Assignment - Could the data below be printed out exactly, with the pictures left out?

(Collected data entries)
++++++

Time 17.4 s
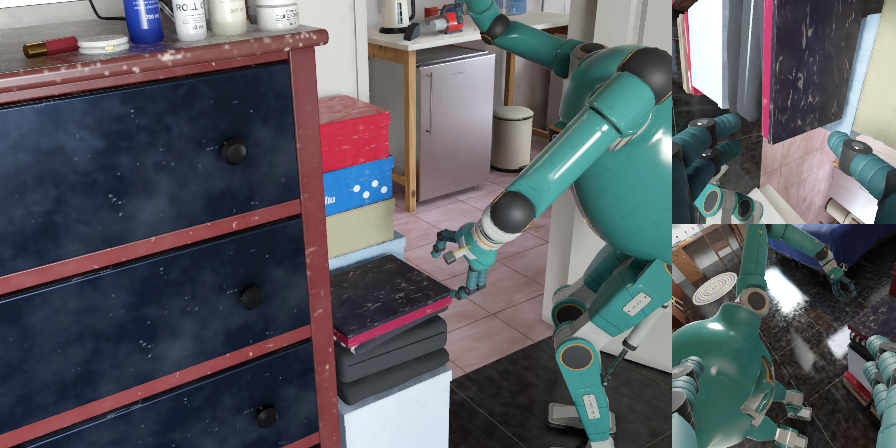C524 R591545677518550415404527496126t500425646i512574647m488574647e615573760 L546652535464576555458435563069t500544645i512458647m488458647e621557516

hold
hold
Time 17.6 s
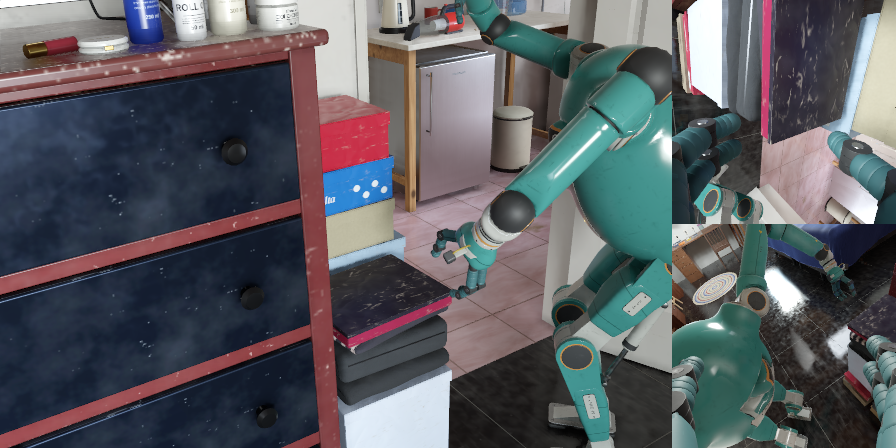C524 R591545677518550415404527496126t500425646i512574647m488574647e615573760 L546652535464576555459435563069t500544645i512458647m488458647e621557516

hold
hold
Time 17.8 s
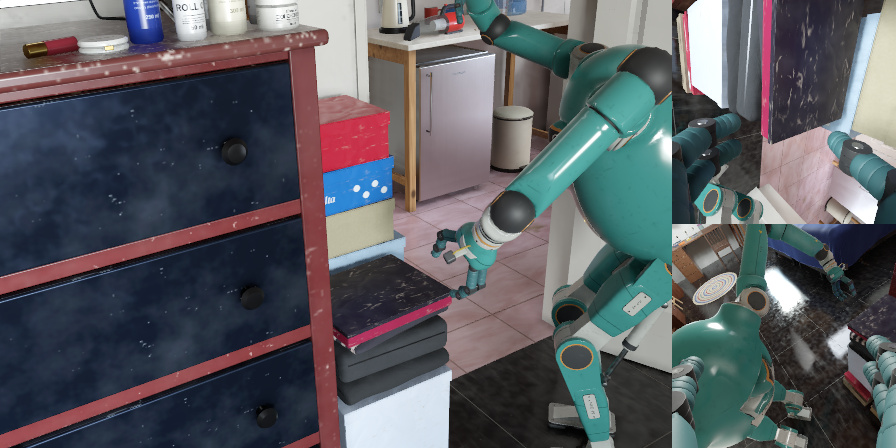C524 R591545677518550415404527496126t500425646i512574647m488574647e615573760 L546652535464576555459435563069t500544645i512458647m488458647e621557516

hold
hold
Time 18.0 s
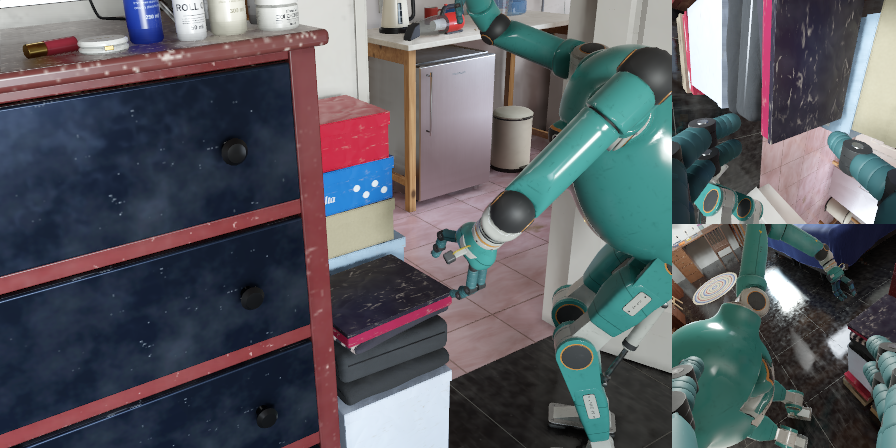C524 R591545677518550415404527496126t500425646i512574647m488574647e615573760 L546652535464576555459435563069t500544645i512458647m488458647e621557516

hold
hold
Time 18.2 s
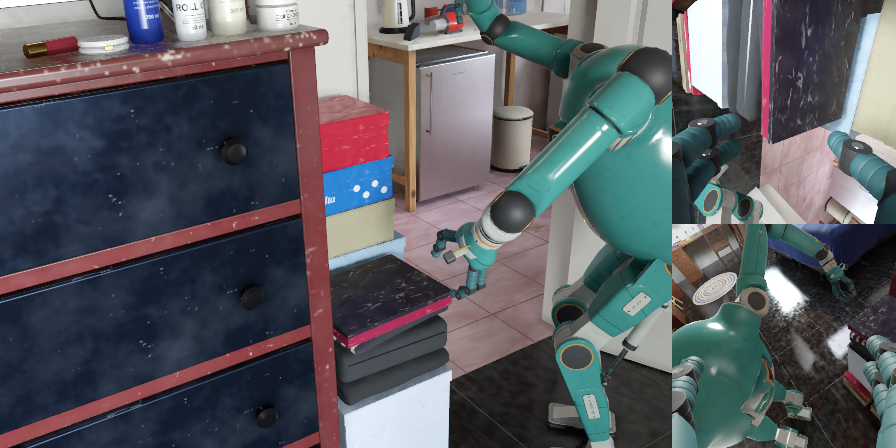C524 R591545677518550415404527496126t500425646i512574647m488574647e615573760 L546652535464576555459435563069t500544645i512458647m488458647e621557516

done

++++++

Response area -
Time 17.4 s
C524 R591545677518550415404527496126t500425646i512574647m488574647e615573760 L546652535464576555458435563069t500544645i512458647m488458647e621557516

hold
hold
Time 17.6 s
C524 R591545677518550415404527496126t500425646i512574647m488574647e615573760 L546652535464576555459435563069t500544645i512458647m488458647e621557516

hold
hold
Time 17.8 s
C524 R591545677518550415404527496126t500425646i512574647m488574647e615573760 L546652535464576555459435563069t500544645i512458647m488458647e621557516

hold
hold
Time 18.0 s
C524 R591545677518550415404527496126t500425646i512574647m488574647e615573760 L546652535464576555459435563069t500544645i512458647m488458647e621557516

hold
hold
Time 18.2 s
C524 R591545677518550415404527496126t500425646i512574647m488574647e615573760 L546652535464576555459435563069t500544645i512458647m488458647e621557516

done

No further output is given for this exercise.